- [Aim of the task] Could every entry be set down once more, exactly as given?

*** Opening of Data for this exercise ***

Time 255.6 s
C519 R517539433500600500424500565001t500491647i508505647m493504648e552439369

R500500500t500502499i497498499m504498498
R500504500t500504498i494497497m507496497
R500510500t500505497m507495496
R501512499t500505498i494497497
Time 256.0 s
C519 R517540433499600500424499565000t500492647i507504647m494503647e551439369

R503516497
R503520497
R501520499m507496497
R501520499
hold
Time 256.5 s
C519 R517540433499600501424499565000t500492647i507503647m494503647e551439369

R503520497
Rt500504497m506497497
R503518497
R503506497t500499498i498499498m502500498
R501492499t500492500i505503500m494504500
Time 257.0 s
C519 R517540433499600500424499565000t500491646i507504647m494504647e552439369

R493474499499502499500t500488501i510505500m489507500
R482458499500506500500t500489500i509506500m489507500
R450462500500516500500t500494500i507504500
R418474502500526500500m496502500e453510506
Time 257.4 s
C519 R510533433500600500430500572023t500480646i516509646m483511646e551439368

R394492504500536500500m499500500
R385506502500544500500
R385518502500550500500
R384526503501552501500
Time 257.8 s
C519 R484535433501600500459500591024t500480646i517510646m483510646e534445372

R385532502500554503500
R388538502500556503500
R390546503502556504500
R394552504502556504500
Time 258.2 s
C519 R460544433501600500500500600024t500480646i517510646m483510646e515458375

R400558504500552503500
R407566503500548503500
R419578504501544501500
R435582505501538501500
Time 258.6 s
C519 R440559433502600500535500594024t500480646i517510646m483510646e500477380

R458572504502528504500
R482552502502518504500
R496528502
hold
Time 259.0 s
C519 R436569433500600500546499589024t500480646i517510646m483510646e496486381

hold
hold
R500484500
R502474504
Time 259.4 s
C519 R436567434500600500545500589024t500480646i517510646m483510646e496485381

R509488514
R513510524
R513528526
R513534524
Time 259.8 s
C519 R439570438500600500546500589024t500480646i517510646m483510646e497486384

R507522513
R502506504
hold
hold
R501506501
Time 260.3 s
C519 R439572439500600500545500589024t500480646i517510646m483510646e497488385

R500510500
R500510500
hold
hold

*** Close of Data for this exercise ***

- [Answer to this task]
Time 255.6 s
C519 R517539433500600500424500565001t500491647i508505647m493504648e552439369

R500500500t500502499i497498499m504498498
R500504500t500504498i494497497m507496497
R500510500t500505497m507495496
R501512499t500505498i494497497
Time 256.0 s
C519 R517540433499600500424499565000t500492647i507504647m494503647e551439369

R503516497
R503520497
R501520499m507496497
R501520499
hold
Time 256.5 s
C519 R517540433499600501424499565000t500492647i507503647m494503647e551439369

R503520497
Rt500504497m506497497
R503518497
R503506497t500499498i498499498m502500498
R501492499t500492500i505503500m494504500
Time 257.0 s
C519 R517540433499600500424499565000t500491646i507504647m494504647e552439369

R493474499499502499500t500488501i510505500m489507500
R482458499500506500500t500489500i509506500m489507500
R450462500500516500500t500494500i507504500
R418474502500526500500m496502500e453510506
Time 257.4 s
C519 R510533433500600500430500572023t500480646i516509646m483511646e551439368

R394492504500536500500m499500500
R385506502500544500500
R385518502500550500500
R384526503501552501500
Time 257.8 s
C519 R484535433501600500459500591024t500480646i517510646m483510646e534445372

R385532502500554503500
R388538502500556503500
R390546503502556504500
R394552504502556504500
Time 258.2 s
C519 R460544433501600500500500600024t500480646i517510646m483510646e515458375

R400558504500552503500
R407566503500548503500
R419578504501544501500
R435582505501538501500
Time 258.6 s
C519 R440559433502600500535500594024t500480646i517510646m483510646e500477380

R458572504502528504500
R482552502502518504500
R496528502
hold
Time 259.0 s
C519 R436569433500600500546499589024t500480646i517510646m483510646e496486381

hold
hold
R500484500
R502474504
Time 259.4 s
C519 R436567434500600500545500589024t500480646i517510646m483510646e496485381

R509488514
R513510524
R513528526
R513534524
Time 259.8 s
C519 R439570438500600500546500589024t500480646i517510646m483510646e497486384

R507522513
R502506504
hold
hold
R501506501
Time 260.3 s
C519 R439572439500600500545500589024t500480646i517510646m483510646e497488385

R500510500
R500510500
hold
hold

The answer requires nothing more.